At the moment, Pyxis works with programs written in Java, which Madden says is the language favored by many commercial Web developers. But adapting it to other popular languages would require revising only the code that translates programs into graphical models; the rest of the system would remain the same.
“Usually, partitioning systems are automated, not automatic — automated in the sense that some programmer input is taken into consideration, and then the system handles some of the more difficult aspects of the partitioning process,” says Eli Tilevich, an associate professor of computer science at Virginia Tech. With Pyxis, however, “they partition things completely automatically, without requiring any user input.”
“They have an program-analysis technique, called a partition graph,” Tilevich adds, “which is an interesting innovation that has not been applied to prior systems.” And while even successful academic research projects usually require a lot of work before they’re ready for commercial implementation, Tilevich says, “their ideas, their technologies, certainly have commercial applicability.”

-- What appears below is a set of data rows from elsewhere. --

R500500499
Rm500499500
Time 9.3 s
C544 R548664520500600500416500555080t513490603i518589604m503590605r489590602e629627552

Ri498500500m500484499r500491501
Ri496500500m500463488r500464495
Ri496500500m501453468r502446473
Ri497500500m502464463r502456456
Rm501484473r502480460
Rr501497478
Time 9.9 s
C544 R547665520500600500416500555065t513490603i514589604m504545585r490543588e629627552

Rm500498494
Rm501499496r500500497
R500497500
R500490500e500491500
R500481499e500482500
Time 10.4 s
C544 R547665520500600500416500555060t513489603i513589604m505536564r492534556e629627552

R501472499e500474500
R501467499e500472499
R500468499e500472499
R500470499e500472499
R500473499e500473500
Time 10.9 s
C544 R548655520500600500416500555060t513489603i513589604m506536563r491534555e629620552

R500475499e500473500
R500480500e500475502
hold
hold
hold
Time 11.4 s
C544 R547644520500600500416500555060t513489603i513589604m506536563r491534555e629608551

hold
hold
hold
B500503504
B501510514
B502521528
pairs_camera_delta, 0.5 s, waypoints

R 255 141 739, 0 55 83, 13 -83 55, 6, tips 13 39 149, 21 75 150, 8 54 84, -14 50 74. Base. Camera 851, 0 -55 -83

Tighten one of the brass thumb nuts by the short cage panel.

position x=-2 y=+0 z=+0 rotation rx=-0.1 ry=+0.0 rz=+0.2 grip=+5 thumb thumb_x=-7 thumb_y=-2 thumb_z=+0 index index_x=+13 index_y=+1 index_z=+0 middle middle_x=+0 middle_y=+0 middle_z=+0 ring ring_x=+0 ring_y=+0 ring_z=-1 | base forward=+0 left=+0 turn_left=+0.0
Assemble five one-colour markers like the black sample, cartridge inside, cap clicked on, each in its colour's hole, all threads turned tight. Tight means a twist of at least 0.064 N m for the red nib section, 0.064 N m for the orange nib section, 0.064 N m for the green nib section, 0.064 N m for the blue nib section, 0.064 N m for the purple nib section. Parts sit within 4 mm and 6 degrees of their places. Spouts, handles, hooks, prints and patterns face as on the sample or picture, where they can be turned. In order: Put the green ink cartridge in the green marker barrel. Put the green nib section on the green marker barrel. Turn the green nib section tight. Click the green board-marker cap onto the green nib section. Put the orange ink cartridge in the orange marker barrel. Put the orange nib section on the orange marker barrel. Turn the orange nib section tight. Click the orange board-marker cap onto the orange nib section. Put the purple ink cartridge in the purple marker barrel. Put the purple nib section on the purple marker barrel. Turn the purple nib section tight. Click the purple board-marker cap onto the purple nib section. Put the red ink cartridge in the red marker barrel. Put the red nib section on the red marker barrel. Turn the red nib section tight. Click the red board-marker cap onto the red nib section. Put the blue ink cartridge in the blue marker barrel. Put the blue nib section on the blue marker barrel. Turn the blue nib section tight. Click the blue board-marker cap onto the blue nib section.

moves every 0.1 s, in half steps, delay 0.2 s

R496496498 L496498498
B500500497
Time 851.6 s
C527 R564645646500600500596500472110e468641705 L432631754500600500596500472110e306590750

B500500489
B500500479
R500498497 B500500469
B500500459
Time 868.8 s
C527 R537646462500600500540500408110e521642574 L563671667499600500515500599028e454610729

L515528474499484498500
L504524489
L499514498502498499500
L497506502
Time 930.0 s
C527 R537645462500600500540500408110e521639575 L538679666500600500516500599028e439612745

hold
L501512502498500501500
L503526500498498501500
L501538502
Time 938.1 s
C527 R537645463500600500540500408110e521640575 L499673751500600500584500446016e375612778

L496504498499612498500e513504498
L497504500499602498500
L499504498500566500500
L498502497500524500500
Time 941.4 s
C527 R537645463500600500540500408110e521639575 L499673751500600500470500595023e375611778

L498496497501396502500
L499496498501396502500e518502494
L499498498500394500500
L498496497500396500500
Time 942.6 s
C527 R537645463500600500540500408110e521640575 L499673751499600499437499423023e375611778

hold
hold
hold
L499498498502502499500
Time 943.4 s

In ongoing work, the four researchers on the Pyxis paper are collaborating with Armand Solar-Lezama, an assistant professor of computer science and electrical engineering at MIT, to make it even easier to streamline database-dependent Web applications. Most databases are written in so-called declarative languages such as SQL, which allow programmers to issue high-level commands, such as finding the largest value of some variable, without specifying a computational approach. The database system then automatically chooses the most efficient algorithm for executing the command, depending on the data characteristics.
Web programmers who are better-versed in Java than SQL will sometimes move large batches of data from the database to the application server, only to perform operations on it that SQL would have done more efficiently anyway. The researchers are developing a system that builds on Pyxis, dubbed StatusQuo, that can identify such inefficient application logic. It then automatically converts the application code into a SQL query, which the database then executes by whatever means it deems most efficient.